À la lumière des deux versions connues des Six Concerts et Six Suites…, il apparaît que l’intention première de Telemann était d’écrire ces œuvres pour le clavecin et la flûte traversière. Ce n’est que pour respecter la logique de l’époque qu’il aurait fourni, dans le cadre de la première version non datée, une série d’instrumentations auxquels il est possible de les destiner. Ce n’est d’ailleurs pas une décision inusitée de la part du compositeur que de proposer différentes combinaisons pour une même œuvre, Telemann l’ayant déjà fait pour la Kleine Kammermusik (1716) par exemple. Toutefois, le fait qu’il en propose quatre dans ce cas-ci exprime un besoin évident de rendre ces pièces accessibles au plus grand nombre possible. Ce qu’il faut surtout remarquer, c’est que les divers types d’instrumentations proposées par Telemann conservent néanmoins la caractéristique première de l’ensemble, soit celle d’être conçu pour deux voix supérieures et une voix de basse, l’ajout du violoncelle servant simplement à renforcer cette dernière.

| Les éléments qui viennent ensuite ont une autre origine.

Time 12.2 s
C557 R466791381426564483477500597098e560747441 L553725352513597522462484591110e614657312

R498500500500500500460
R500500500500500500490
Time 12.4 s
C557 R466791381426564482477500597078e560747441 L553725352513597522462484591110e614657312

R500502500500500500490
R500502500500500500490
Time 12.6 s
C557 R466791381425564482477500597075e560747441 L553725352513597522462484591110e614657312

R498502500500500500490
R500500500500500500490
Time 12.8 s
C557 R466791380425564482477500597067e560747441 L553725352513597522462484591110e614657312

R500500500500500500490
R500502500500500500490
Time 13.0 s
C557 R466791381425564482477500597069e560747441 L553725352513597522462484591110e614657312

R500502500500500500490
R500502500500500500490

L’analyse formelle et stylistique du recueil révèle quelque peu la personnalité « éclectique » de Telemann en ce qui concerne la forme et le style alors qu’il n’hésite pas à mélanger des éléments français et italiens, particulièrement dans le cas des Suites de l’ensemble. Aussi, l’utilisation du terme « Concerts » employé par Telemann pour désigner les quatre œuvres au programme mérite une explication pour éviter toute confusion. Celui-ci sert essentiellement à faire ressortir le caractère concertant de ces pièces où l’on retrouve un amalgame d’éléments de la sonate en trio et de la sonata da chiesa, un genre que Telemann affectionnait particulièrement. Les Concerts se rapprochent d’ailleurs beaucoup de ce dernier genre par la succession typique de quatre mouvements de tempo contrastant (lent-vif-lent-vif) ainsi que par leurs appellations italiennes (Largo, Vivace etc. ).

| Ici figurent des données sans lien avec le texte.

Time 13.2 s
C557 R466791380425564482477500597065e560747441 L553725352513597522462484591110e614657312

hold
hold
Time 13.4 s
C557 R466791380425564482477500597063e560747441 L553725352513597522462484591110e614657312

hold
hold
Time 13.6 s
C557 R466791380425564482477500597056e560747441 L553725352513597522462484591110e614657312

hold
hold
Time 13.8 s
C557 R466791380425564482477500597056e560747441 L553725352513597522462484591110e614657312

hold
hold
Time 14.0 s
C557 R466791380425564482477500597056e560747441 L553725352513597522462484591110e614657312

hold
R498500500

En ce qui concerne l’analyse stylistique, on constate dans les premiers mouvements des quatre Concerts que les deux voix de dessus s’imitent plutôt qu’elles ne se soumettent l’une et l’autre. Dans les deuxièmes mouvements, on ne peut manquer de noter les nombreux passages de style fugué ainsi que les successions de courts motifs mélodico-rythmiques. Les troisièmes mouvements laissent tomber les passages en imitation que l’on retrouve à profusion dans les premiers mouvements au profit d’intervalles parallèles de tierces et de sixtes. En ce qui concerne les quatrièmes mouvements, ils sont fortement inspirés des mouvements conclusifs propres aux anciennes sonates en trio et empruntent du même coup certains éléments aux mouvements de danse (répétition du thème principal plus ornementé par exemple).

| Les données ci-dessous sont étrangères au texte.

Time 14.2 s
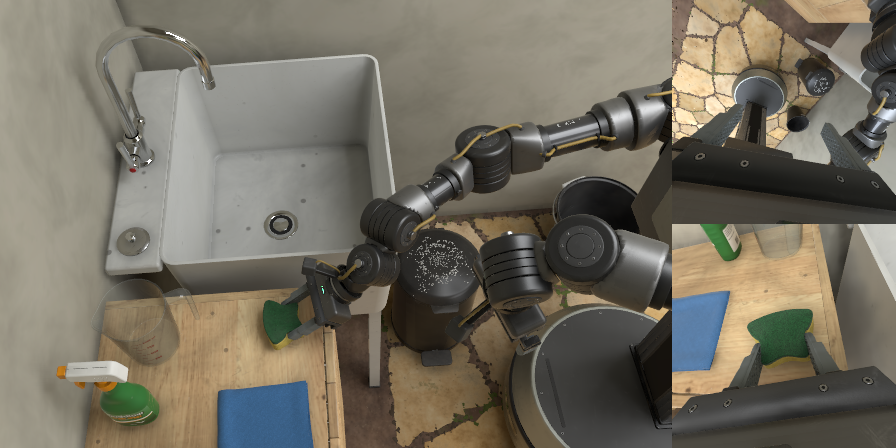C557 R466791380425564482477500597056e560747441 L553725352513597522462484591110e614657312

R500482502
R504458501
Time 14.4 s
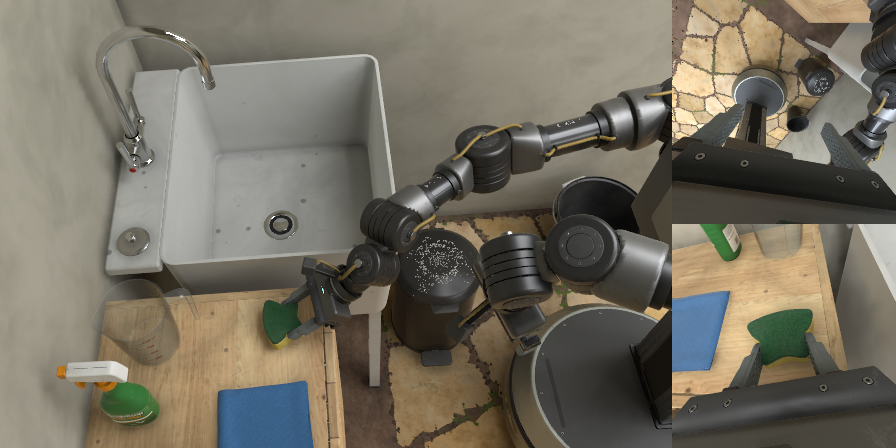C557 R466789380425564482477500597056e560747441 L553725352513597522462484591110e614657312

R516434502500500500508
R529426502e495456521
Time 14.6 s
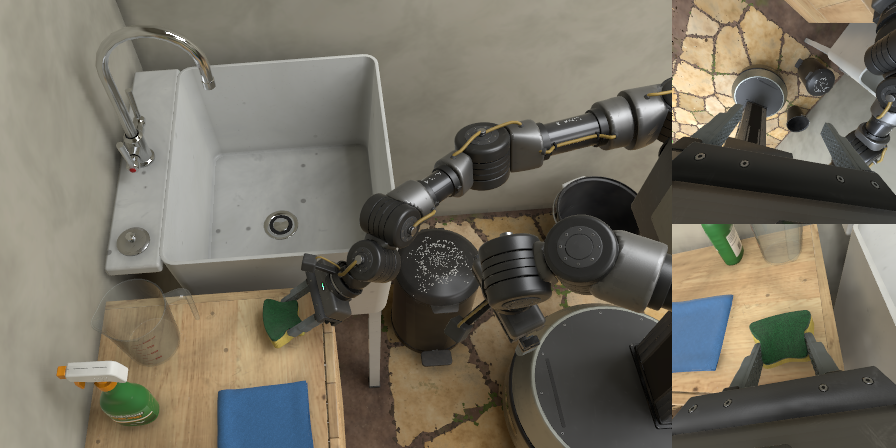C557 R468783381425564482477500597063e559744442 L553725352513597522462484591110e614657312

Il serait donc faux de voir ces Concerts comme des concertos de style italien pour flûte et orchestre retranscrits pour flûte et clavecin tout comme il serait faux d’y voir des concertos pour solistes. En effet, on constate qu’il n’y a pas véritablement de contrastes entre ce qu’on pourrait nommer les soli et les ritornelli. Un seul cas apparaît dans le troisième mouvement (Larg) du premier concerto où quelques passages « solistes » ne sont pas sans rappeler la forme du concerto de soliste vivaldien. Il n’en demeure pas moins que nous avons affaire ici à des concertos écrits pour deux instruments concertants et obligés, qui plus est pour le clavecin et la flûte traversière.